Traveler: Storyteller Tales: Vordan 4

            Glen got up early despite the fact that he had so little sleep in the night.  Pumpkin slept on the pillow on the floor next to Boston who was curled up in a ball and shivered against the cold tile.  As he rose, Glen took his hospital blanket and covered the girl, and he smiled because he managed to do it without waking her or the fairy.  Then he tip-toed towards the infirmary exit only to discover that Alice was up, waiting.

            “Don’t think you are going to get away,” she whispered.  “I have more questions now than ever.”

            Glen hushed her and took her hand to minimize the noise.  It didn’t help.  Pumpkin zoomed up to land on Glen’s shoulder before the door shut.

            “Where we going?” The fairy asked in the same kind of whisper Alice used. 

            “Apparently nowhere.”  Alice spoke out loud.  There was a soldier with a gun in the hallway.

            “Sir.  Mam.  I need to see your papers.”

            “What is this all about?”  Alice, the lawyer took the lead. 

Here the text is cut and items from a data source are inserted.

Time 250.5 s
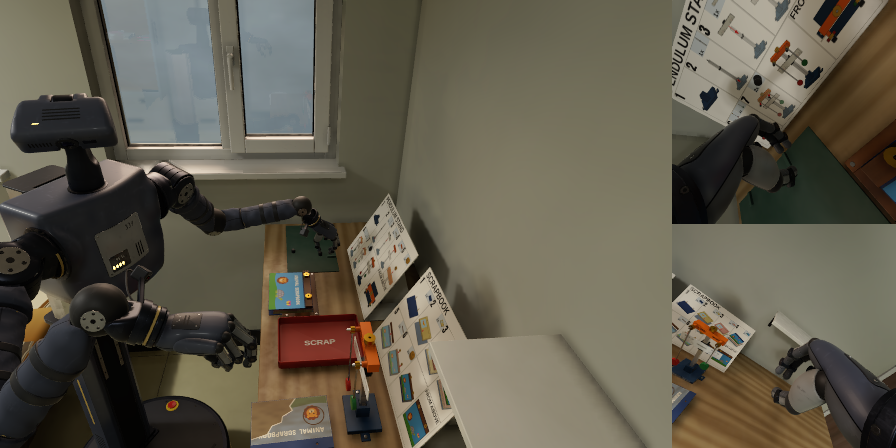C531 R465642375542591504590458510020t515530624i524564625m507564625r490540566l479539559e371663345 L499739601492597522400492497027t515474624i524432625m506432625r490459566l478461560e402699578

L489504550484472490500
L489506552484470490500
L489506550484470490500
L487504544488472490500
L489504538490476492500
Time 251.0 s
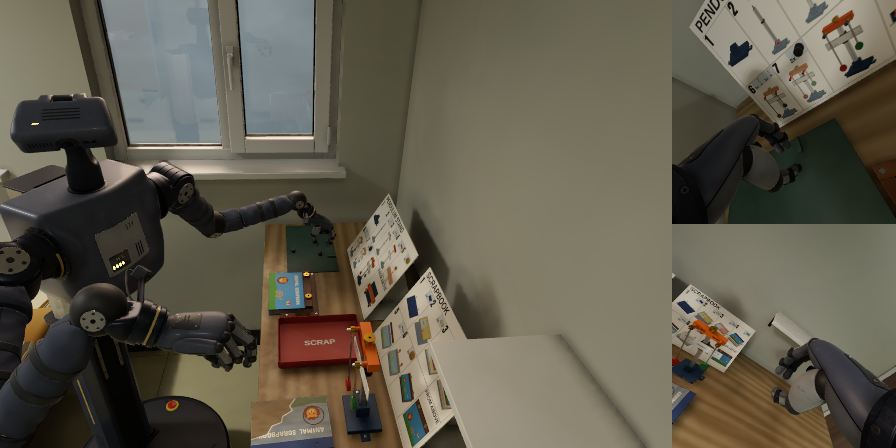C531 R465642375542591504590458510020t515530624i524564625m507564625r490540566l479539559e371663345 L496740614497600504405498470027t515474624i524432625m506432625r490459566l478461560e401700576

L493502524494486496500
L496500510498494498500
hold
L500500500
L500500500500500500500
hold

            “Marines, Mam.  The President is taking over this operation, now I would appreciate seeing your papers.”

            “Pumpkin.  Go get our papers,” Glen said.

            “Yes, Lord,” Pumpkin responded and zoomed back into the room.  She turned the door handle with a bit of magic dust. and the poor marine got his first look at a real, live fairy.  His eyes got very big and his mouth opened wide.

            “That is very good, wouldn’t you say?”  Alice nudged Glen.  She decided to approach all of this from a different angle.  “My reaction was not nearly that photogenic.”

            “I don’t know—“ Glen hedged but Pumpkin returned before he could say more.

            “But we haven’t got any papers,” Pumpkin said as she hovered in Glen’s face.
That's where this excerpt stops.